Del resto, Gesù non è morto sulla croce per amore del genere umano? La morte di Cristo non è stata un incidente di percorso. Cristo è andato liberamente incontro alla crocifissione. Certo, non per il gusto di morire: sapeva che sarebbe stata inevitabile la condanna a morte, se avesse contestato la religione ebraica.
Una obiezione
E qui si pone una riflessione, se da una parte consideriamo il martirio dei sette fratelli e della loro madre per rispettare la religione ebraica, e dall’altra la dura contestazione di Cristo verso la stessa religione. Verrebbe spontaneo dire: i sette fratelli e la loro madre sono morti per amore della legge ebraica, mentre Cristo è morto perché ha condannato la legge ebraica. Che cosa dire?
Non è facile rispondere. La stessa obiezione la potremmo fare considerando la storia della Chiesa: se una parte troviamo martiri che hanno servito la religione, dall’altra troviamo martiri che l’hanno contestata. Ovvero, da una parte troviamo chi ha affrontato la morte per servire ciecamente la Chiesa nella sua struttura, e dall’altra troviamo spiriti liberi che hanno affrontato la morte per aver contestato la medesima Chiesa.

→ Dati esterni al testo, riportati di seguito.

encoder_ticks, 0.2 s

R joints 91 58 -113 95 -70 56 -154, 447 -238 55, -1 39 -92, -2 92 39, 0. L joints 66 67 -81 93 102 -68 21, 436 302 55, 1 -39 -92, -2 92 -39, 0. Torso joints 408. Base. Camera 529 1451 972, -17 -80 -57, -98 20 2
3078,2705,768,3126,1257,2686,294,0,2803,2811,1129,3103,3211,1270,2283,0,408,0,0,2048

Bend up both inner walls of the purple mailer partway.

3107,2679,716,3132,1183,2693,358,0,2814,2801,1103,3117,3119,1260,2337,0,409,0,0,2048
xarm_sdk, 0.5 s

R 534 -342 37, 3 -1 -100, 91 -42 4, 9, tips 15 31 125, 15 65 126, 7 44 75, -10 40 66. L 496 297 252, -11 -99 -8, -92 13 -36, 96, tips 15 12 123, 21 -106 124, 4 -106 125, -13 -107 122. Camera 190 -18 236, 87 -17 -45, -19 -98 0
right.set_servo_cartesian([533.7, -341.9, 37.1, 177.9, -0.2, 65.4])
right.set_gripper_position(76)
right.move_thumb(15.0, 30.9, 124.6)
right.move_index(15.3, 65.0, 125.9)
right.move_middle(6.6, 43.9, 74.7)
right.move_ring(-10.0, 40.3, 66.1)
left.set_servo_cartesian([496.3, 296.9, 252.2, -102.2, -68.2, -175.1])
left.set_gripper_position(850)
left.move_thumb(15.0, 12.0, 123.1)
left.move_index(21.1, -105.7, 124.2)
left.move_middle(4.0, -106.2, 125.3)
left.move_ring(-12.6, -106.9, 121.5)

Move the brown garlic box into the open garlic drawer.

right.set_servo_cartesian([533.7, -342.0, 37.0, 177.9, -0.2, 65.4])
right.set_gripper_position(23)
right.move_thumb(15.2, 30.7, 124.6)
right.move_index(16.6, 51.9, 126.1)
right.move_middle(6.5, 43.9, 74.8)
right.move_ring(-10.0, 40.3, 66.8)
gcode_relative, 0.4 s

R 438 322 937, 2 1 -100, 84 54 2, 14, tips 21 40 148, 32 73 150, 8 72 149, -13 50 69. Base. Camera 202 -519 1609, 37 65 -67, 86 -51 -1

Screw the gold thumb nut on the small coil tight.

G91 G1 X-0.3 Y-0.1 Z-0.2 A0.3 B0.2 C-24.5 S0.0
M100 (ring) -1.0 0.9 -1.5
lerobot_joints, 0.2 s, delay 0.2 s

Basta dire che la risposta va trovata unicamente nella buona fede di ciascuno? Certo, la buona fede ha una sua motivazione. Ci sono stati santi che si sono combattuti tra loro in nome dello stesso Dio, della stessa Chiesa! Ognuno pensava di agire in buona fede. E credo che fossero in buona fede anche coloro che servivano in tutto e per tutto, fino alla morte, la religione ebraica, nei momenti delle grandi persecuzioni.
Ma chiariamo. Nei quattro Vangeli appare chiaro che Gesù Cristo ammirava ed elogiava la fede della gente più semplice e in particolare tra coloro che appartenevano al popolo pagano. Già questo fa capire che Cristo andava al di là di una struttura religiosa. Dire fede e dire credenza religiosa non sono la stessa cosa. La fede autentica è quel rapporto con il Divino, presente nel nostro essere più interiore.

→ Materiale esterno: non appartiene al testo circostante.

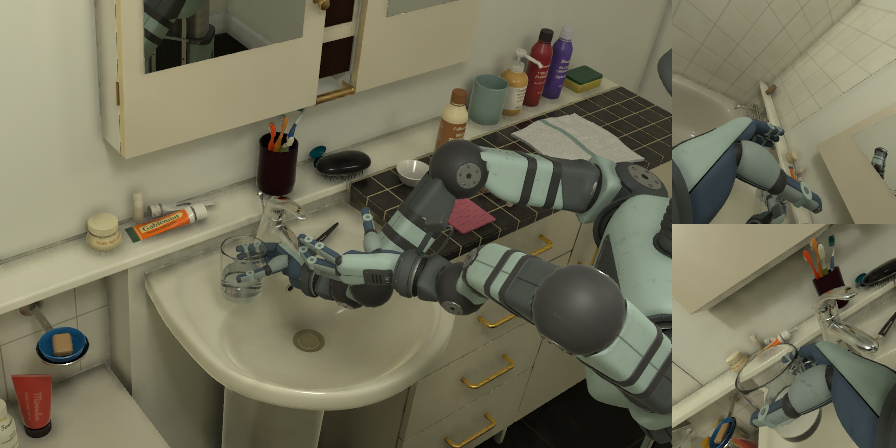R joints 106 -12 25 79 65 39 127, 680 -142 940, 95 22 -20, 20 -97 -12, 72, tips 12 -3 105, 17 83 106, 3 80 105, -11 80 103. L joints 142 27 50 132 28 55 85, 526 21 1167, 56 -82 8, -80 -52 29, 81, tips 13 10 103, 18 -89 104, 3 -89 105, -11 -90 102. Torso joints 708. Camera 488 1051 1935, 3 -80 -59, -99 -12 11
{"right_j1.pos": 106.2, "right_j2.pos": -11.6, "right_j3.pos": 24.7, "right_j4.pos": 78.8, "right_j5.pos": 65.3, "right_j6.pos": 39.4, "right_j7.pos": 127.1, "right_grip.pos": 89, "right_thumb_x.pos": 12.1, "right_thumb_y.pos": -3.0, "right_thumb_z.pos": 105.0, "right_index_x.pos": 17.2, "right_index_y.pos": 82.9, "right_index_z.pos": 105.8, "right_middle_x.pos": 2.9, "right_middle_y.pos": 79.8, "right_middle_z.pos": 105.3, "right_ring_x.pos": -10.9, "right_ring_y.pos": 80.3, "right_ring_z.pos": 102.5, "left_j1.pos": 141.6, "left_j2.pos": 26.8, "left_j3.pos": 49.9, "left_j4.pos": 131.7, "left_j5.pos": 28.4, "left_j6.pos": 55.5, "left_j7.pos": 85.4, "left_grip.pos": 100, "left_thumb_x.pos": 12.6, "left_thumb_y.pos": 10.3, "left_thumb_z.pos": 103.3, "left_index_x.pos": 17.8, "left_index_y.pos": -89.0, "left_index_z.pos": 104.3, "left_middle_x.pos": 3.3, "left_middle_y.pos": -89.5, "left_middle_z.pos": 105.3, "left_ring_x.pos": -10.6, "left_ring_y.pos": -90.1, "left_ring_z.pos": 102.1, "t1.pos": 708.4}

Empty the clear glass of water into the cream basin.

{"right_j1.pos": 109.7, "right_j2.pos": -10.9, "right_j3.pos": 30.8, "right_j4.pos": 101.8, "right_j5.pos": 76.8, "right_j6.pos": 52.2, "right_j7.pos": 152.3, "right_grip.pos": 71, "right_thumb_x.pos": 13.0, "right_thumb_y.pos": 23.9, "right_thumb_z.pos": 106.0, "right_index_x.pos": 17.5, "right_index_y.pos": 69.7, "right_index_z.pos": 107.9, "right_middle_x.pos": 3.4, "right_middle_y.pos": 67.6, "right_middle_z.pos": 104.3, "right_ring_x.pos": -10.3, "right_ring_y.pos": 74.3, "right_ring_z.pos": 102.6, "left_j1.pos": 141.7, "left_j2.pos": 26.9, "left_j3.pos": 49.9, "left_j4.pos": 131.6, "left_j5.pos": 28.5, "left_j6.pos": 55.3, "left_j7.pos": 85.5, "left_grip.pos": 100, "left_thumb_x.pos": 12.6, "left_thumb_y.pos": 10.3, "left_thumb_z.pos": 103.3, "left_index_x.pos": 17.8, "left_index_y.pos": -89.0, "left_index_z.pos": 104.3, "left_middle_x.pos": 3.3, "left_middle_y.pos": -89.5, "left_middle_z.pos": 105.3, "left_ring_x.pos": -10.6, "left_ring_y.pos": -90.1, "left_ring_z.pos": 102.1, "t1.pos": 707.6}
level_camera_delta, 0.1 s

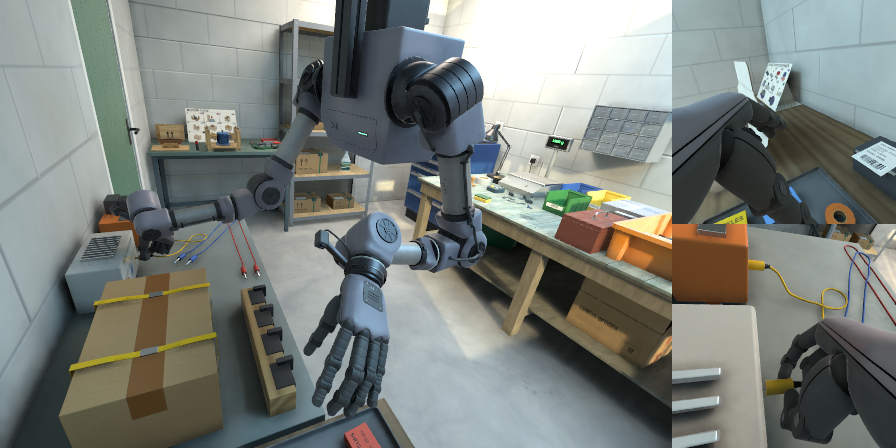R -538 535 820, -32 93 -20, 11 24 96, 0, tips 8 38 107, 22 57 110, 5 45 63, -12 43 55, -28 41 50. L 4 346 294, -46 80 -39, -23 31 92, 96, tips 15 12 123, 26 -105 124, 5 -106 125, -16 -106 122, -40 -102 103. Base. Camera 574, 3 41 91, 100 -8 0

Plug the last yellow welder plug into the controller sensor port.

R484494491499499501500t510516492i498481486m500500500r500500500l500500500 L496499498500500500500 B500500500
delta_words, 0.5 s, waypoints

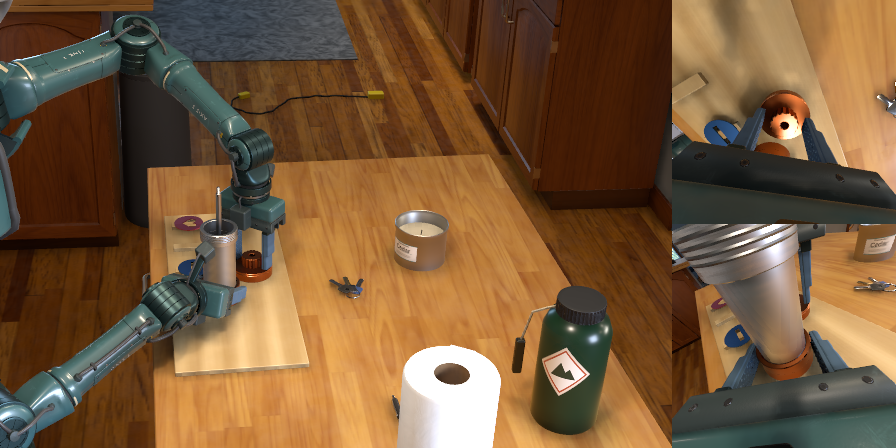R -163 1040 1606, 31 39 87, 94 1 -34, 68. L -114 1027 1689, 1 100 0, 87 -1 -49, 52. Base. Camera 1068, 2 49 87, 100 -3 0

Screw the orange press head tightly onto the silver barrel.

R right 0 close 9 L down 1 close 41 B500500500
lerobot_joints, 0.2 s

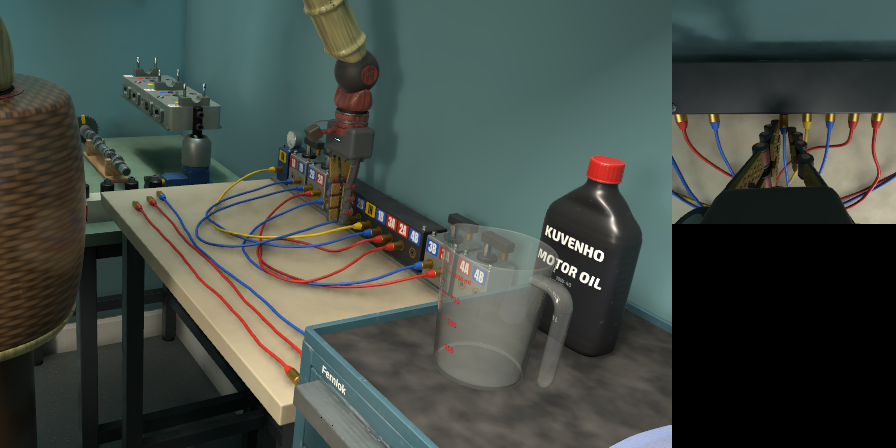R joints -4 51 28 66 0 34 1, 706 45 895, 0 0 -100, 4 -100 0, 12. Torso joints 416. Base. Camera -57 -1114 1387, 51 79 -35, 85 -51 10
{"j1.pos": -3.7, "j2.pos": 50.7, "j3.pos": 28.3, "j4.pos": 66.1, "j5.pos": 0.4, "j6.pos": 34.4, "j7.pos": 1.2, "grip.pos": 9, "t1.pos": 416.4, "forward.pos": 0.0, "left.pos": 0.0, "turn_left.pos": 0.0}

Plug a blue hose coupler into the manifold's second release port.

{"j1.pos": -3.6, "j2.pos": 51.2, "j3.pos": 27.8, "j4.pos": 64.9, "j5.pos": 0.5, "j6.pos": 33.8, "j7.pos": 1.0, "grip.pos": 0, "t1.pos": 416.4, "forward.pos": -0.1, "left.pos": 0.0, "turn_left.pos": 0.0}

Ma Cristo è stato durissimo con i detentori della legge, definendoli ipocriti, guide cieche. Dunque, la sua resistenza alla religione ebraica consisteva in una condanna che colpiva l’ipocrisia dei caporioni, in quanto detentori di una religione che essi avevano ridotto ad una struttura disumana. La legge era diventata fine a stessa, o meglio al servizio della stessa struttura, tradendo così il disegno originario di Dio.
Resistenza, oggi   
Il cristiano è anche un cittadino, anche il prete è un cittadino, e in quanto cittadini, tutti, credenti o non credenti, ministri di Dio o semplicemente laici, hanno il diritto e il dovere di opporsi, di resistere a qualsiasi regime che impone la violazione dei diritti dell’essere umano.

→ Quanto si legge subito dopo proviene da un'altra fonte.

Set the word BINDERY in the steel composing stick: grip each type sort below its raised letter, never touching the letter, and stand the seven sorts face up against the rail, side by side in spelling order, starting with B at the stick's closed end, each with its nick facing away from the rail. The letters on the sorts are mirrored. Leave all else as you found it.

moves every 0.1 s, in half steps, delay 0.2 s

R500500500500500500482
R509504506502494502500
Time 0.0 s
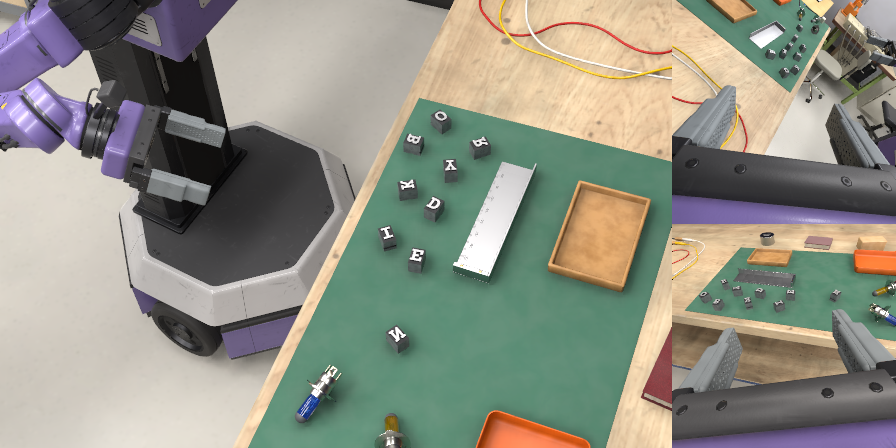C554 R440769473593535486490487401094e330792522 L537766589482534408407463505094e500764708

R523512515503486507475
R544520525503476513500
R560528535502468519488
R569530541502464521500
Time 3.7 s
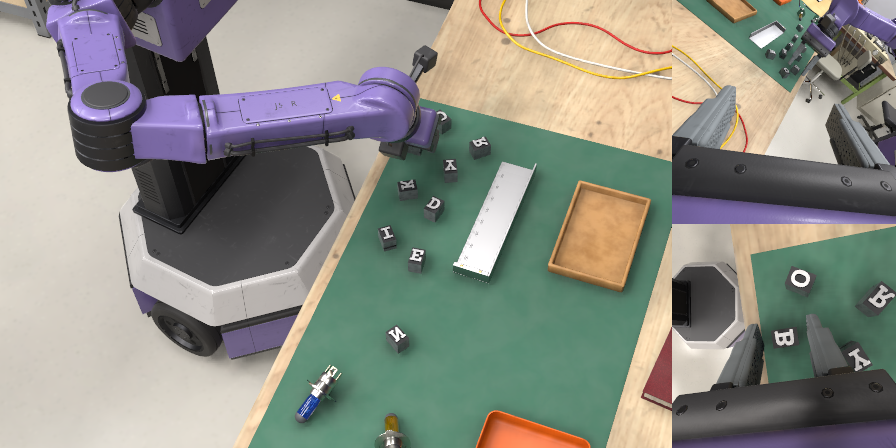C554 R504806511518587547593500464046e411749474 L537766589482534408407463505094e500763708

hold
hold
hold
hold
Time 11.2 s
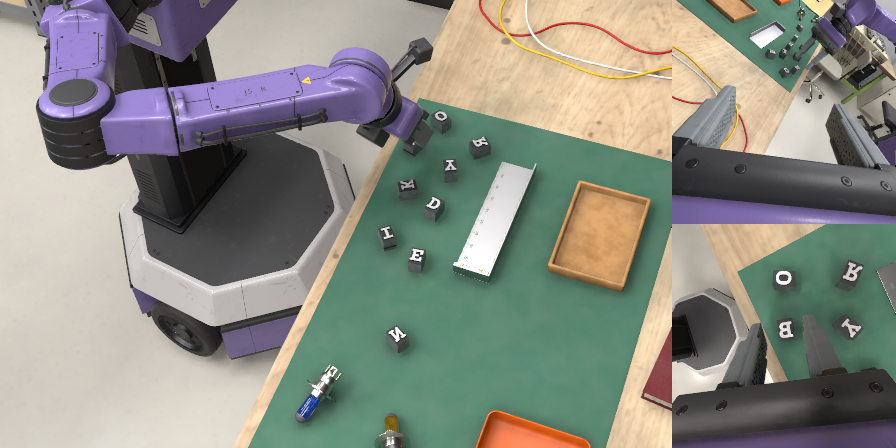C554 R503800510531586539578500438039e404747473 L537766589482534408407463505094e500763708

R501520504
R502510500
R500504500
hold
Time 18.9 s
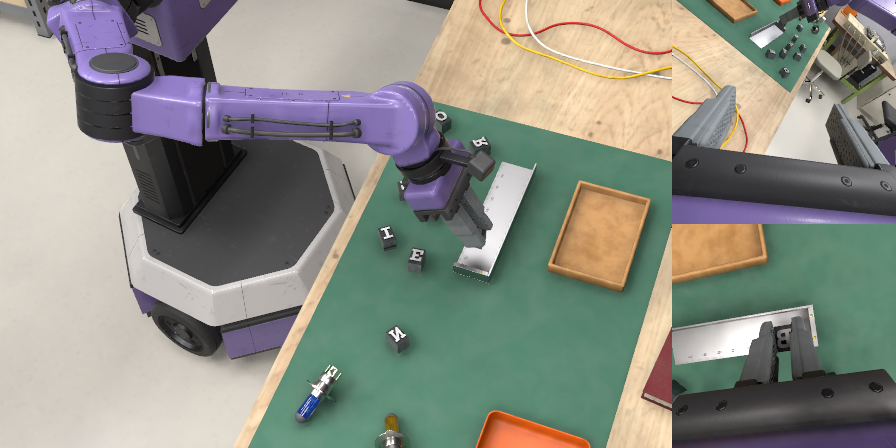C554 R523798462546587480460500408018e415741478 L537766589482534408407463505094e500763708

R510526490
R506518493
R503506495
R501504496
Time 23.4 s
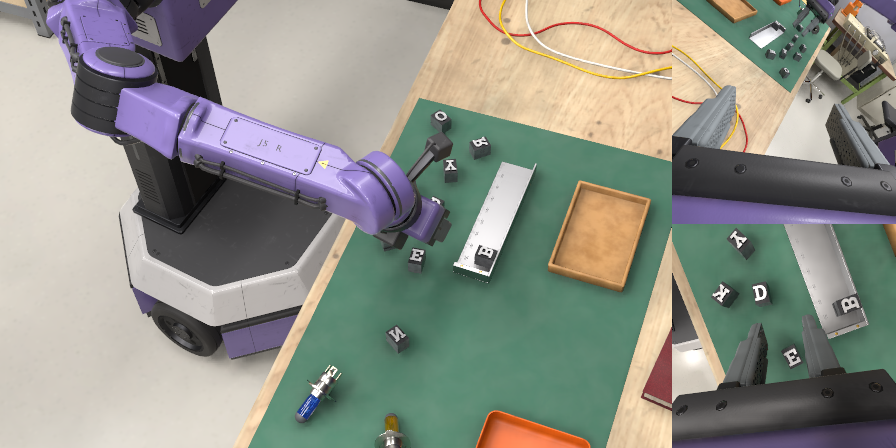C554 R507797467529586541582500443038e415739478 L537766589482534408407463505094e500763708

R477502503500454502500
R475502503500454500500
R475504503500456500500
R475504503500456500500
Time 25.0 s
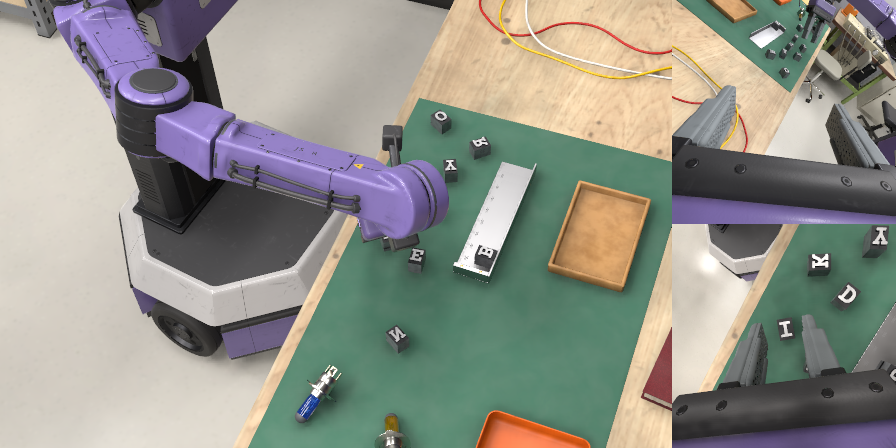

Al di sopra e al di là di ogni faziosità politica, ciò che deve contare è l’essere nella sua libertà interiore, e oggi non sembra che l’essere umano sia in cima alle preoccupazioni di un governo che si preoccupa solo di servire la gente nelle sue richieste pancesche.
Il re del primo brano della Messa aveva costretto gli ebrei a mangiare qualsiasi carne, anche quella proibita dalla legge ebraica. In fondo, che cosa è cambiato oggi? C’è una politica che costringe a mangiare tutto ciò che serve a nutrire la pancia, senza pensare che esiste lo spirito dell’essere umano, che ha bisogno di ben altri nutrimenti.
Oggi bisognerebbe parlare di una politica dell’essere, per ridare il primato allo spirito dell’essere umano. Ma neppure i credenti ci credono. I fondamentalisti poi nutrono il corpo di una Chiesa oramai ridotto ad essere sbranata dai lupi rapaci.

1 Commento

  1. Antonio LOMBARDO ha detto:

    MI RATTRISTA DOVER COSTATARE CHE SIAMO POCHI (CRISTIANI E NON )A RESISTERE CONTRO QUESTO REGIME FONDATO SULL’IGNORANZA SULLA DISONESTA’E SULLA CORRUZIONE.